We’re Not Liable, Because Molesting Boys Not Part of Priest’s Official Duties
By Travis Gettys
June 2, 2014
Lawyers claim the Diocese of Trenton, New Jersey, should not be held liable for sexual abuse allegedly committed by a priest because he wasn’t officially “on duty” when he molested a teenage boy.
Chris Naples claimed Rev. Terence McAlinden, who once headed the diocese’s youth group, sexually abused him during church-sponsored trips to Delaware in the 1980s.
But diocese lawyers told the Delaware Supreme Court that McAlinden was not officially on duty when the abuse took place.
“You can determine a priest is not on duty when he is molesting a child, for example,” the attorney argued. “A priest abusing a child is absolutely contrary to the pursuit of his master’s business, to the work of a diocese.”
That statement left Naples reeling, he told The (Newark) Star-Ledger.
“Any hope I had that the church was concerned about me as a victim or about the conduct of its priests was totally gone,” Naples said. “They were washing their hands of it. I was shattered. I just couldn’t believe that was one of their arguments.”
Delaware courts ruled Naples did not have jurisdiction to sue the diocese in that state because he couldn’t prove the trips were church sanctioned, but he did win a $3 million judgment in that state against McAlinden.
The 42-year-old Naples has filed another suit against the diocese in Mercer County, New Jersey, although he expects he’ll never see a penny from McAlinden, who has few assets.
“This has never been about the money,” Naples said. “It’s about exposing him for the monster that he is, and it’s about transparency in the diocese. They knew about McAlinden. They could have done something about it. And they did what every other diocese did. They kept it hush-hush and paid behind-the-scenes settlements.”
Naples also sued St. Theresa’s Parish in Little Egg Harbor, where McAlinden was named pastor in 1988.
He had previously served for two decades as director of the Catholic Youth Organization.
Naples, who is married with two children, first told the diocese in 2007 that he was abused by the priest for more than a decade, starting when he was 13 years old.
The diocese found the claims to be credible and suspended McAlinden from ministry, effectively ending his career as a priest.
Two other men came forward with similar claims, and one of them said he had reached a settlement with the diocese in 1992, three years after first coming forward.
The other accuser, who claimed McAlinden abused him in the 1960s, reached a settlement two years ago with the diocese.
Naples said the priest began abusing him on July 4, 1986, on a boat McAlinden owned.

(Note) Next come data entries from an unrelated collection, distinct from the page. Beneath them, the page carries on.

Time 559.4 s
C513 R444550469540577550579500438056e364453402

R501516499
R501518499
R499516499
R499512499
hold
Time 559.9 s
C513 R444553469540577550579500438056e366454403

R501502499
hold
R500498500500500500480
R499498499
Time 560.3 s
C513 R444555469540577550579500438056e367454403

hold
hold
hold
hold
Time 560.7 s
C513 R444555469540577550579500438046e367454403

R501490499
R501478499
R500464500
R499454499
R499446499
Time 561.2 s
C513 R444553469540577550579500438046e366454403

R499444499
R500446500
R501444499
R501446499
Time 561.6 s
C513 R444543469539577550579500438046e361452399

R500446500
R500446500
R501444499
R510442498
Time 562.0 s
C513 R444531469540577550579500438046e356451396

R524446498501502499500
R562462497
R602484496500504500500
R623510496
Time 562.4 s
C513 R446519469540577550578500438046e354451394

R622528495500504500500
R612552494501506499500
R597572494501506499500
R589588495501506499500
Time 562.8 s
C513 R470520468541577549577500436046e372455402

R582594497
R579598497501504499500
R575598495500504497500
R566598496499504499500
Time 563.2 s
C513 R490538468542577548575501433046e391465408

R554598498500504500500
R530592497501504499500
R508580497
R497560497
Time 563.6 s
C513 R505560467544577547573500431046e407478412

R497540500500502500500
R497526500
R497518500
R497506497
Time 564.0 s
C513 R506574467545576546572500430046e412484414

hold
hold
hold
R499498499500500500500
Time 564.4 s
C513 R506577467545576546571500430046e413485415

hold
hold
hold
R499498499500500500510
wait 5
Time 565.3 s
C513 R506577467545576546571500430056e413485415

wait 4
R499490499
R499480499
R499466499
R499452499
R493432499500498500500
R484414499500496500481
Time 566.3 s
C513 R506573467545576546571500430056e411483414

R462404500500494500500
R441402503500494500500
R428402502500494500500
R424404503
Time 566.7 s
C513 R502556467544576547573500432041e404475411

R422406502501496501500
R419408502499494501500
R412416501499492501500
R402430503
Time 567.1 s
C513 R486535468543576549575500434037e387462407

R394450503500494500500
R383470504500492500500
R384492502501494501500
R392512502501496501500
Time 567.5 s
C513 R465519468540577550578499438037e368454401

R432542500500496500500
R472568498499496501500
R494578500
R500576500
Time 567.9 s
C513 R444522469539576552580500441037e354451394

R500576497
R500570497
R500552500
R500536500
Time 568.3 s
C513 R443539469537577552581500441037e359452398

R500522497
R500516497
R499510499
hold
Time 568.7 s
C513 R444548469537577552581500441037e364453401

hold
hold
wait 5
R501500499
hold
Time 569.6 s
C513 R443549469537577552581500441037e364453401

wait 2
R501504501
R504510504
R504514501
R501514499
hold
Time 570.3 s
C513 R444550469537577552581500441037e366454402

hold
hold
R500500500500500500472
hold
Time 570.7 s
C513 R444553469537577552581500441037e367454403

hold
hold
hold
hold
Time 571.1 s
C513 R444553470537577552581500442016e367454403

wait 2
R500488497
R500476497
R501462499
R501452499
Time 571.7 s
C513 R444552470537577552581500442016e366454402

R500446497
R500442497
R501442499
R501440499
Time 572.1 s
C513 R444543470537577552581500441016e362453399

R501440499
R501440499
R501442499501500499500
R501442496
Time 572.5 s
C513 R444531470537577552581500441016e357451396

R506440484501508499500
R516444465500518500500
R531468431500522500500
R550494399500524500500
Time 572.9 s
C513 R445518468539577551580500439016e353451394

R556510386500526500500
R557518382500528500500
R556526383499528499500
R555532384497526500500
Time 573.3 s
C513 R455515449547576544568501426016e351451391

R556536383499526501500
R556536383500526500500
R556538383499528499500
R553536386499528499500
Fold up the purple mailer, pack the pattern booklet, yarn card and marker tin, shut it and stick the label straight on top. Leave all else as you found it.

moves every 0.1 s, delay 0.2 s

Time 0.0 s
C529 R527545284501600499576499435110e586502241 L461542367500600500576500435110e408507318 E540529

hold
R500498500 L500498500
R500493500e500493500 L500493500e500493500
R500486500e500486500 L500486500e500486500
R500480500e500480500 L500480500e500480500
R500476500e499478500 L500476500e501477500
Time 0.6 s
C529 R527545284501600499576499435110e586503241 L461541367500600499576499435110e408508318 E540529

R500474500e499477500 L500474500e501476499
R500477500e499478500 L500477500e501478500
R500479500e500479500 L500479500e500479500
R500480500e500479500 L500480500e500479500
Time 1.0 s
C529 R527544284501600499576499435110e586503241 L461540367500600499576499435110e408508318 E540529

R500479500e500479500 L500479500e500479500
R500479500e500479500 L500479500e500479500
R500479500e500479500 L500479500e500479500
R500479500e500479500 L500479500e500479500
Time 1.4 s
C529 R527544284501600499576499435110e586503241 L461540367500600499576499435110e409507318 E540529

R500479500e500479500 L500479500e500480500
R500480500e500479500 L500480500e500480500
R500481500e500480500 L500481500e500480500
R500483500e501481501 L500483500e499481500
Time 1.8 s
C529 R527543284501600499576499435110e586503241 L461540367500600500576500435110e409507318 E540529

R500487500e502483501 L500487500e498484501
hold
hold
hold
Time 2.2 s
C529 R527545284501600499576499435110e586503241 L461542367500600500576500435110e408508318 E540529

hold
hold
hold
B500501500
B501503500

He claims McAlinden sexually assaulted him hundreds of times afterward at various locations, including the St. Theresa’s rectory and on trips out of town.
Naples claims a church housekeeper walked into a bedroom during one of the assaults, and his lawsuit claims other priests knew about McAlinden’s overnight outings with boys.
The priest, who is now 73 years old, admitted in a 2012 deposition that he had an intense sexual relationship with Naples, but he claimed it began after the younger man turned 18.
He also admitted to sleeping nude with other teenage boys active in the youth group or bathing nude with them in a hot tub at his parents’ home.
Naples said the abuse continued until he was in his mid-20s, but he didn’t report it until later because the priest had emotional control over him.
“He knew how to manipulate,” Naples said. “He would say things like, ‘If your mother found out about this special thing we have, she would die.’ He called it our little secret. And I thought I was the only one.”
The priest introduced Naples to his wife, and the priest presided over their wedding, baptized their children, and was named godfather to one child.
He finally told his wife about the abuse in 2007, about a decade after it ended, when she confronted him and asked if he was having an affair.
Naples reported the abuse about a month later to the Ocean County prosecutor’s office, but authorities told him the claims were beyond the statute of limitations.